- The Brazilian companies in the consumer discretionary sector have the largest probability of default (PD) – stands at 3.97%;
- The Mexico’s PD levels across sectors remain higher of the Brazilian levels, but have also dropped to levels seen before March 2020.
The probabilities of default of Latin America’s two largest economies, Brazil and Mexico, dropped to pre-pandemic levels, indicating that the arrival of vaccines and better planning have alleviated bankruptcy fears.
The analysis, made by S&P Global Market Intelligence, indicates that the Brazilian companies in the consumer discretionary sector have the largest probability of default (PD) – stands at 3.97% –, while other sectors like industrials and financials companies show probabilities of less than 2%.
The score represents the odds that a company will default in the next year based on fluctuations in the company’s share price and other country and industry related risks.
The Mexico’s PD levels across sectors remain higher of the Brazilian levels, but have also dropped to levels seen before March 2020. The largest probability of default is from the Mexicans companies in the consumer discretionary sector too, as in Brazil, at 7.8%. Communication services and energy companies show a probability of default of 5.4% and 3.2%, respectively.
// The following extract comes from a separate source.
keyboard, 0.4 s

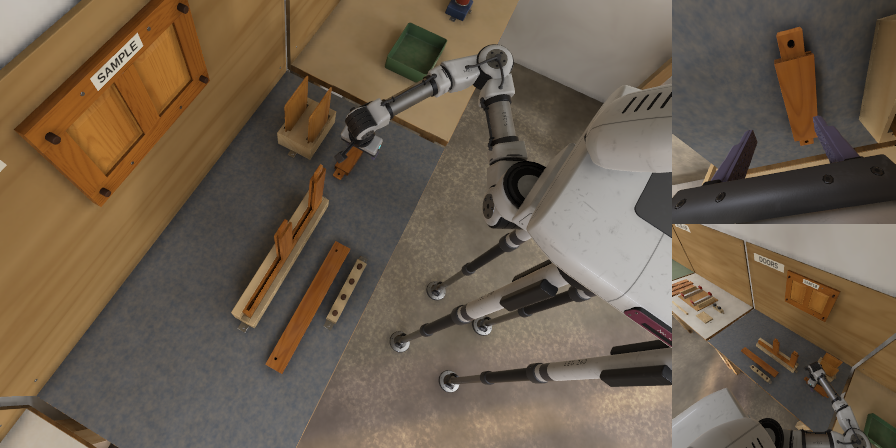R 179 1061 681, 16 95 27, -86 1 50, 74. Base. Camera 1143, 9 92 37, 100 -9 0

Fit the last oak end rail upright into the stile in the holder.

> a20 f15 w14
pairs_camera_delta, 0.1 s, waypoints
According to S&P, the two countries adopted very different measures to preserve economic activity in the face of the COVID-19 pandemic. While Brazil managed to boost production by spending about 10% of GDP on stimulus and aid packages, Mexico spent only 1.1% of its GDP.
The macroeconomic crisis that hit both countries, however, did not result in many bankruptcies or defaults for companies. Only four defaults were reported by S&P Global Ratings in Mexico during 2020, and only three in Brazil, thanks to facilities to renegotiate loans and debts.
“The economic decline in 2020 was brutal, but there were [government] support measures and refinancing was abundant, which allowed the default rate to remain much lower than we expected” said Diego Ocampo, Senior Director & Sector Lead for Latin America at S&P Global Ratings.